Customers at Mirvac’s Kawana Shoppingworld, on Queensland’s Sunshine Coast, can now enjoy the fruits of the centre’s award-winning closed loop recycling initiative.
On offer in the centre’s kitchen are tasting plates of strawberries, the first crop to benefit from Kawana Shoppingworld’s sustainability project. This tangible and tasty outcome brings full circle the team’s scheme to align with Mirvac’s sustainability strategy: This Changes Everything.
The project kicked off in December 2016 when the centre installed an on-site processing system called PulpMaster, to manage the significant volumes of food/organics waste being disposed of in landfill. PulpMaster processes this waste onsite to create a liquid waste and clean source for organic compost.
With the support of 32 food retailers in the centre, Kawana now collects food and organics waste daily. Waste management company, JJ Richards & Sons, collects and transports the liquid waste to landscape supplier, Phoenix, who in turn processes it into a high grade organic compost.

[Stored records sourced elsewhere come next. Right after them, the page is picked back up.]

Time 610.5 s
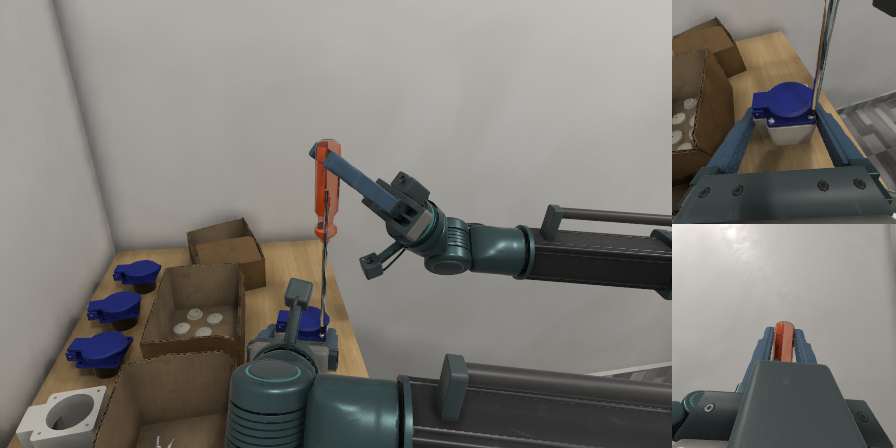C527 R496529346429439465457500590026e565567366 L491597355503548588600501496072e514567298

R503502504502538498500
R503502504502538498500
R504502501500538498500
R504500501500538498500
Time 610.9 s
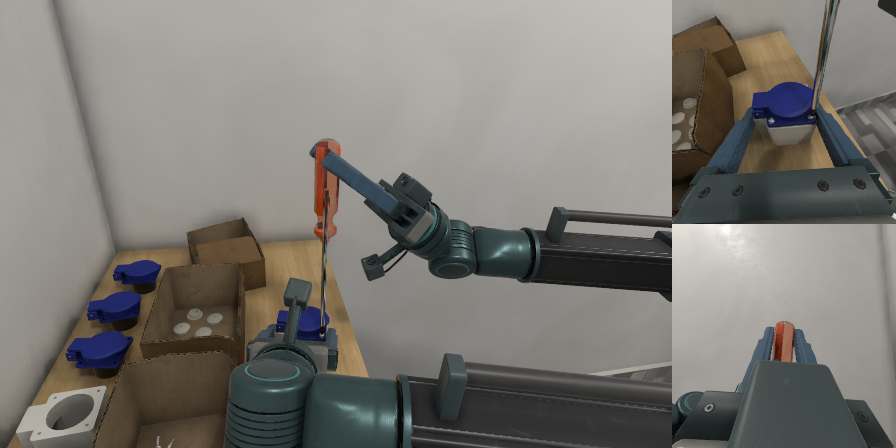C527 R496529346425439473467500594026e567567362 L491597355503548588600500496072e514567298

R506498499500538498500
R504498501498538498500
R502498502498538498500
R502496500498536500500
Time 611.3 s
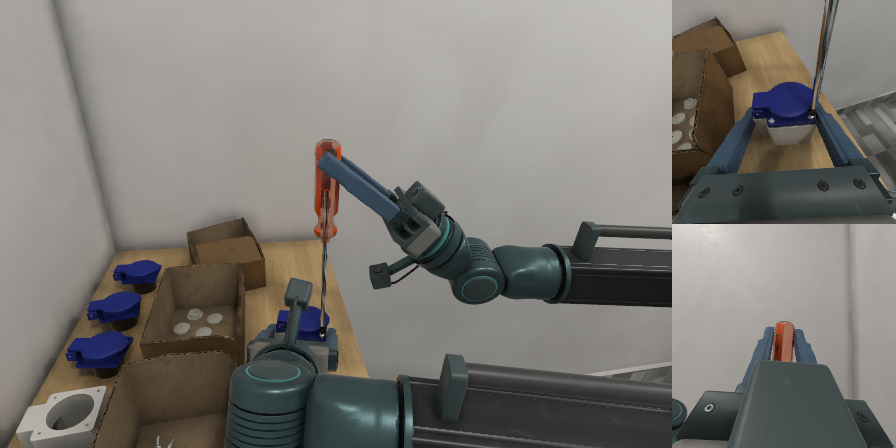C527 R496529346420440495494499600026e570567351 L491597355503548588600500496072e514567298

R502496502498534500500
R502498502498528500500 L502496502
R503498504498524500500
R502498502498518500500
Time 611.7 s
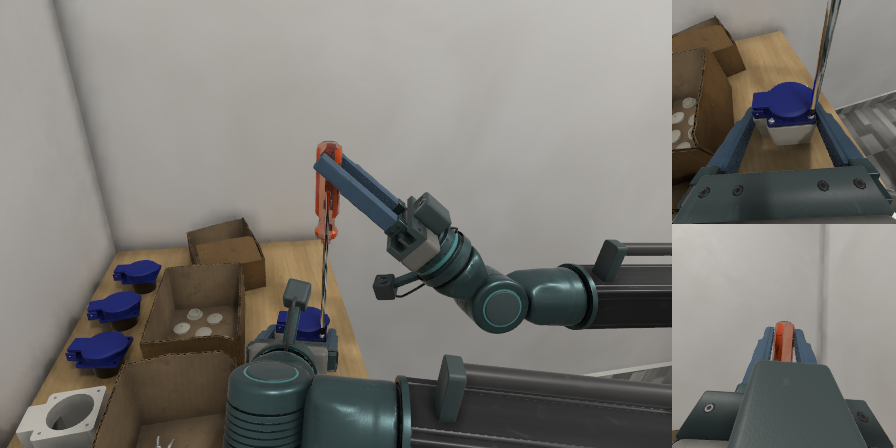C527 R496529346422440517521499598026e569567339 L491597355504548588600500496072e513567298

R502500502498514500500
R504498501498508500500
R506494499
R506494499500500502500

The collaborative effort by Kawana Shoppingworld, Healthy Land and Water, Phoenix, and JJ Richards & Sons enabled the project to go to the next step in mid-2017 and in doing so, close the loop.

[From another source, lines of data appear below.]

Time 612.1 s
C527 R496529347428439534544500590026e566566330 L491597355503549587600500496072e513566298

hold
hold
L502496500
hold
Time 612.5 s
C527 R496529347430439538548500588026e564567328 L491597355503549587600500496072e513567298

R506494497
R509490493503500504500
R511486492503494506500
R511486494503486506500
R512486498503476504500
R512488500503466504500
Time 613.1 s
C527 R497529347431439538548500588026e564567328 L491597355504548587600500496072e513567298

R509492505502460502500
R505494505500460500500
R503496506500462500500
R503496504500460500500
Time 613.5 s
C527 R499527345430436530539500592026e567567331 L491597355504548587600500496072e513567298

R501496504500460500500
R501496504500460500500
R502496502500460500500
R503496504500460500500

Strawberry grower, Suncoast Harvest, was one of the recipients to receive compost and realise its maximum benefits for a healthy harvest: reducing the use of fertilisers, holding moisture and nutrients in the soil, and preventing leaching.

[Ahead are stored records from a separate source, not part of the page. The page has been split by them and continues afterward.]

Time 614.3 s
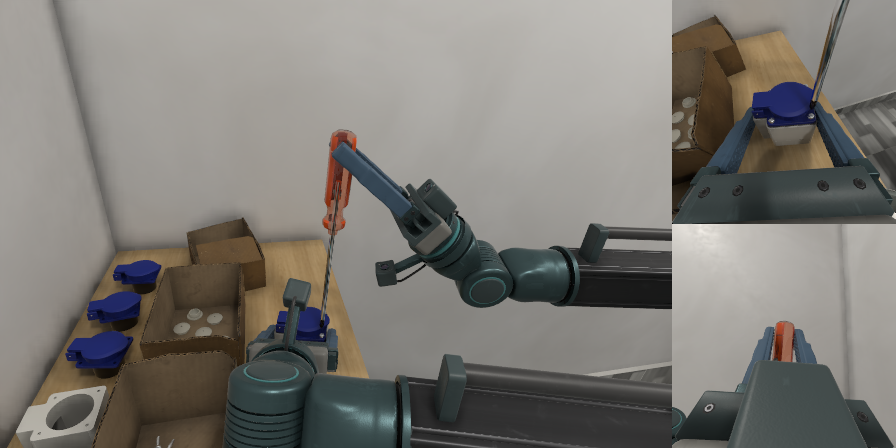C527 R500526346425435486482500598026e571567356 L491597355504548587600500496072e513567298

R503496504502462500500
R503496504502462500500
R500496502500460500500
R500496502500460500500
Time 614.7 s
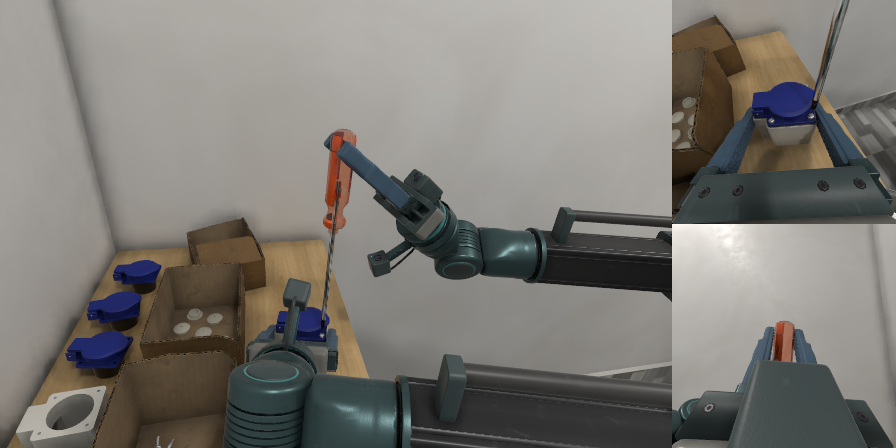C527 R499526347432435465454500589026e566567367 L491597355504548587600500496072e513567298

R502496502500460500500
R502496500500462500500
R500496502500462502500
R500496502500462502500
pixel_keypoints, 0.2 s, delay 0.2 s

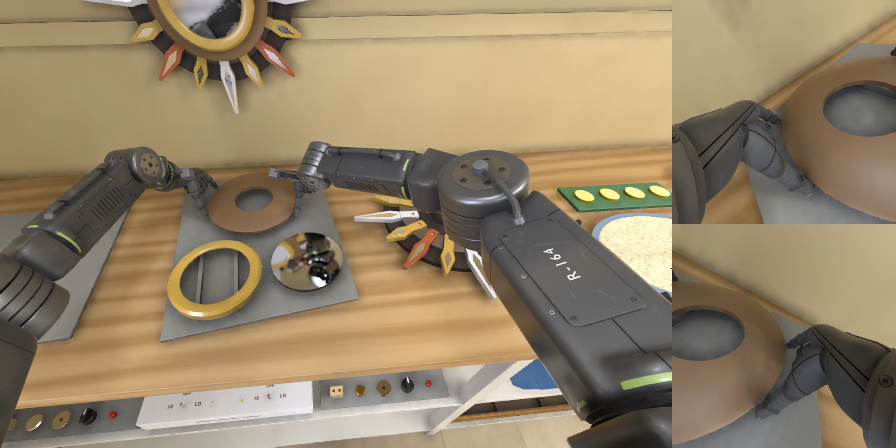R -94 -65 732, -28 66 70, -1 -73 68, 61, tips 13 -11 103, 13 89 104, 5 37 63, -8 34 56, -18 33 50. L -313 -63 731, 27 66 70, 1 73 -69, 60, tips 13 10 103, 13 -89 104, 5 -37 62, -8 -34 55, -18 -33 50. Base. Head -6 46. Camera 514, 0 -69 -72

“It’s incredibly rewarding to see the first harvest of strawberries and be able to share the outcome with our customers, of what is essentially a circular economy for our food retailers,” said Brett Barrett, Senior Facility Manager, Kawana Shoppingworld.
Compost is now also being provided to Buddina Community Garden, a local shared gardening project and The Eastbank Edible Garden, which teaches gardening skills and shares food with disadvantaged adults.